If you think someone is lying to you, letting your unconscious mind make the decision may be the more accurate choice, psychological researchers say.

Leaving the determination up to our conscious awareness may actually get in the way since it will look for stereotypical signs of lying like avoiding eye contact or nervous behavior which are not always reliable signs of falsehoods, researchers at the University of California, Berkeley, said.

"Our research was prompted by the puzzling but consistent finding that humans are very poor lie detectors, performing at only about 54 percent accuracy in traditional lie detection tasks," not a better result than sheer guessing, Berkeley scientist and study author Leanne ten Brinke said.

While humans are usually pretty good at sensing how others are expressing themselves, when it comes to sensing a lie that sensitivity in the conscious awareness somehow fails us, the researchers said.

They set up an experiment in which participants viewed videos of "suspects" being interviewed about a staged "crime," some of which had been instructed to take some money from a bookshelf but were told to deny it, while others had not taken the bill and would also deny it.

When asked about which of the interviewees were telling a lie and which were expressing the truth, study participants were able to correctly identify liars from truth-tellers less than half the time.

However, when the researchers turned to some common tests that tracked reaction time to gauge study participants' more automatic responses to the interviewees' statements, the results were significant.

Using a technique known as the Implicit Association Test, they discovered participants were more likely to unconsciously react to words suggesting dishonesty such as "untruthful," "dishonest" and "deceitful" in the suspects who were lying, while reacting to words like "honest" or "valid" with the suspects who were not lying.

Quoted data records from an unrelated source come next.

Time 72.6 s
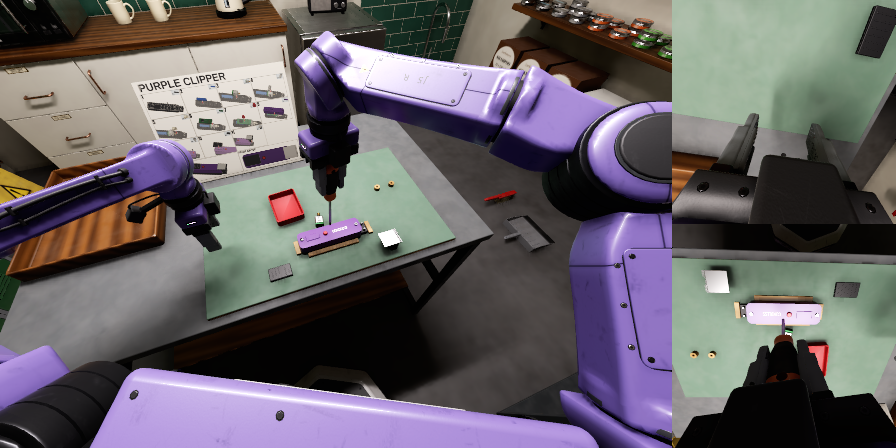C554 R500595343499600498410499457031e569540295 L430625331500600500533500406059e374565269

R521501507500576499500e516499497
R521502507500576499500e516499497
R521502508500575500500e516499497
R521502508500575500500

"We set out to test whether the unconscious mind could catch a liar -- even when the conscious mind failed," said ten Brinke who, along with colleagues Dayna Stimson and Dana Carney, has published the findings in Psychological Science, a journal of the Association for Psychological Science.

"These results provide a new lens through which to examine social perception, and suggest that -- at least in terms of detection of lies -- unconscious measures may provide additional insight into interpersonal accuracy," ten Brinke said.